The good news is that there are at least two easy ways that you may well still be able to see that content you may be missing: the Google cache (to at least see the last version which Google may have cached), and the internet archive "wayback machine", which often lets you see YEARS back in the history of a page or entire site, including one that may be long-gone.

In this post I share tips (and gotchas) on using both tools.

They aren't GUARANTEED to have the page you're looking for, but I find that they do about 99% of the time I try them (and I use them a lot, because I'm often mining gold in old blog posts or articles which have gone away across many sites I have visited).

[Updated June 9 in a variety of ways, mostly minor, but with some additions in the "trip down memory lane" discussion.)

Google's cache (and cache: keyword)

So first, if the content you're interested in is indexed by Google, note you will have two ways to see the last version of the page as they indexed it (and this is true of many of the search engines, like Bing and so on).

Available link in Google searches

First, when you search for content, Google always shows the page title as a link and under that the page's URL. To the right of that URL, you may never have noticed but there is a small down-pointing triangle, which if you click it will generally offer "cached" as an option.

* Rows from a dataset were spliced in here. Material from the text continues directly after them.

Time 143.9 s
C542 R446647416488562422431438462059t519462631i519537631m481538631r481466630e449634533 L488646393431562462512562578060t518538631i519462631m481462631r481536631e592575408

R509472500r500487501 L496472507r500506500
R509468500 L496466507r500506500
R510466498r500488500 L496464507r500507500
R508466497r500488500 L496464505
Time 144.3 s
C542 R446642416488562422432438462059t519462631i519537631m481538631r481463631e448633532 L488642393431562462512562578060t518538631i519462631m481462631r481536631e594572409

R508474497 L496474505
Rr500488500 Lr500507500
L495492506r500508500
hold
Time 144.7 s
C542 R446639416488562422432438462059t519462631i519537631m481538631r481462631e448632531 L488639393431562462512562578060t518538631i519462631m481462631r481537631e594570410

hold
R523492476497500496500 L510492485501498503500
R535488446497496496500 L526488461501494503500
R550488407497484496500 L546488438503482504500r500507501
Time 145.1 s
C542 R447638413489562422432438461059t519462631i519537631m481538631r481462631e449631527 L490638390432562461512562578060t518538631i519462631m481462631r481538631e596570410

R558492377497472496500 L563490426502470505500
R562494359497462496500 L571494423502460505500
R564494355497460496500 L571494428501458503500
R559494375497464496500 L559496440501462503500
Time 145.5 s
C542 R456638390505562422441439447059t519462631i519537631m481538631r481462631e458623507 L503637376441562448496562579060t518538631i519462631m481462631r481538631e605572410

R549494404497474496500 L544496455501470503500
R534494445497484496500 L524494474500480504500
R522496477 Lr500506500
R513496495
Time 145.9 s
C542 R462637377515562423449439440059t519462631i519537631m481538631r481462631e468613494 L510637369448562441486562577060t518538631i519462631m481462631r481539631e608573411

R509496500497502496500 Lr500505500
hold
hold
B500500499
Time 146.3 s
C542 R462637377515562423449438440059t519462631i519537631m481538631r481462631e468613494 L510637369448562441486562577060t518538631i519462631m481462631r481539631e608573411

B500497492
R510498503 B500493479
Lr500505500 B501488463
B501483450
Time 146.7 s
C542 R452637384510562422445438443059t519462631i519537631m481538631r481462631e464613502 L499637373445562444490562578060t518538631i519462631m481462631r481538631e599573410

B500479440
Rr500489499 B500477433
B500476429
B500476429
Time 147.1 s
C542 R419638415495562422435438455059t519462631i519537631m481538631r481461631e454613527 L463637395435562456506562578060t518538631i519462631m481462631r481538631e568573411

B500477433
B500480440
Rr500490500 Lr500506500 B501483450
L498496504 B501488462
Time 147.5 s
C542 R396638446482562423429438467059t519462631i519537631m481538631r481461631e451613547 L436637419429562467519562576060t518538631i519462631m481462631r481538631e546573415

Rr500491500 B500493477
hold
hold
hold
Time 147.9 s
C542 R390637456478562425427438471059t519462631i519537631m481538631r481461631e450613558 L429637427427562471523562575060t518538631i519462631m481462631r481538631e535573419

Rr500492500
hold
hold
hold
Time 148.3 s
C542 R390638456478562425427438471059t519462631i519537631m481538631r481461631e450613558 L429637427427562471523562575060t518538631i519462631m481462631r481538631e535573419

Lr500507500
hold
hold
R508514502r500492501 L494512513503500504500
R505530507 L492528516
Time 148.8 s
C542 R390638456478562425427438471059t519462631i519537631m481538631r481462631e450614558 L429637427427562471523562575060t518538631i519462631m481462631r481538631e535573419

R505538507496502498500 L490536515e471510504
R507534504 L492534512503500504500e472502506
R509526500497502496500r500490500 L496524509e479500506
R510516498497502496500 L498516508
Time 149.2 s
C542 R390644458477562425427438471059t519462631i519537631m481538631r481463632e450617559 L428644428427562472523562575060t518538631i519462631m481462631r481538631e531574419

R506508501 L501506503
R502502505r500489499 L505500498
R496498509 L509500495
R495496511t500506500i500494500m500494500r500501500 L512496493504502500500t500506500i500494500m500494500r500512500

See an example below, where I took the screenshot after clicking on it:

Image of Google search result showing cached option

And if you click that "cached" option, it will show the page as it looked when Google last visited the site (to grab its content to store in its db). Often that will be exactly what you were looking for, even though the "real" page is failing.

There are a couple of potential gotchas:

  • sometimes the images on the cached form of the page will be broken. there can be many reasons for that, but nothing really you can do about it
  • it could be possible that by the time Google visits the site again, it will see new content that replaces what WAS there before (what you WERE looking for), so that you may not be able to see the content you hoped to
  • related to the above, of course if you're searching for a page that you know used to exist, and you use some keywords that you KNEW were on that page in the past, yet Google doesn't find it, it could be that Google HAS found new content on the page, and so no longer thinks it should be found based on the search keywords you used

All three of these issues may be solvable with the archive.org option I discuss below.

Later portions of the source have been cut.